As the checks are transported past the optical sensor 48, the light beam is periodically interrupted by the passing checks indicating the presence thereof. The intercheck gaps do not interrupt the light beam and are thusly correspondingly detected.
The single optical sensor 48 placed between the separation and transport rollers provides a manner for directly measuring the intercheck gap at the beginning of the high speed transport feedpath to control the size thereof and prevent sub-minimum gaps from traveling downstream through the processor modules, including the encoder module 16 with its corresponding minimum intercheck gap requirement.

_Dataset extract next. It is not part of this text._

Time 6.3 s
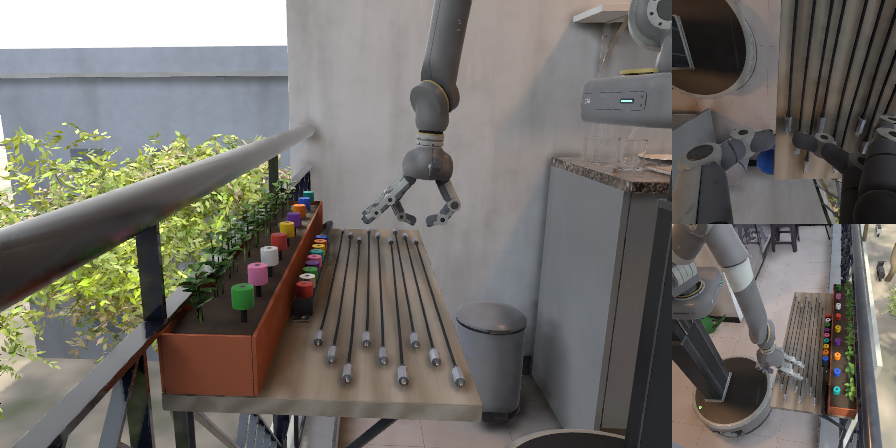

As illustrated in FIG. 3, the optical sensor 48 is operatively joined to the controller 46 which is configured in accordance with the present invention for measuring the intercheck gaps G on the fly between the separation and transport rollers. The controller 46 is also configured for correspondingly actively adjusting the intercheck gaps by temporarily changing speed of the separation roller 30 as required based on the measured value of the specific intercheck gap. In this way, active gap correction is immediately effected at the beginning of the transport portion of the feedpath for precisely controlling intercheck gaps downstream therefrom irrespective of variation in check length or frictional characteristics of the advance and separation rollers 26,30 initially forming the intercheck gaps.

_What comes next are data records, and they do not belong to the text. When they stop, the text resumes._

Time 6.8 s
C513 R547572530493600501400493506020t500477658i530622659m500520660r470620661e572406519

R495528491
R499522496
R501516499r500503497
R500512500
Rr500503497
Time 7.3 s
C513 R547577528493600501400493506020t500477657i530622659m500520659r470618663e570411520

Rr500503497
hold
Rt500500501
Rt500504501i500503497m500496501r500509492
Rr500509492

Since the controller 46 is preferably in the form of a digitally programmable computer, it may be conventionally programmed in suitable software for measuring the magnitude of the intercheck gaps using the optical sensor 48, and then calculating the necessary correction in the measured gap which is immediately implemented by temporarily adjusting the speed of the separation roller 30 while the corresponding trailing check 12 b is within the control thereof. Simultaneously, the speed of the advance roller 26 is also temporarily adjusted to maintain constant the speed fraction with the separation roller 30.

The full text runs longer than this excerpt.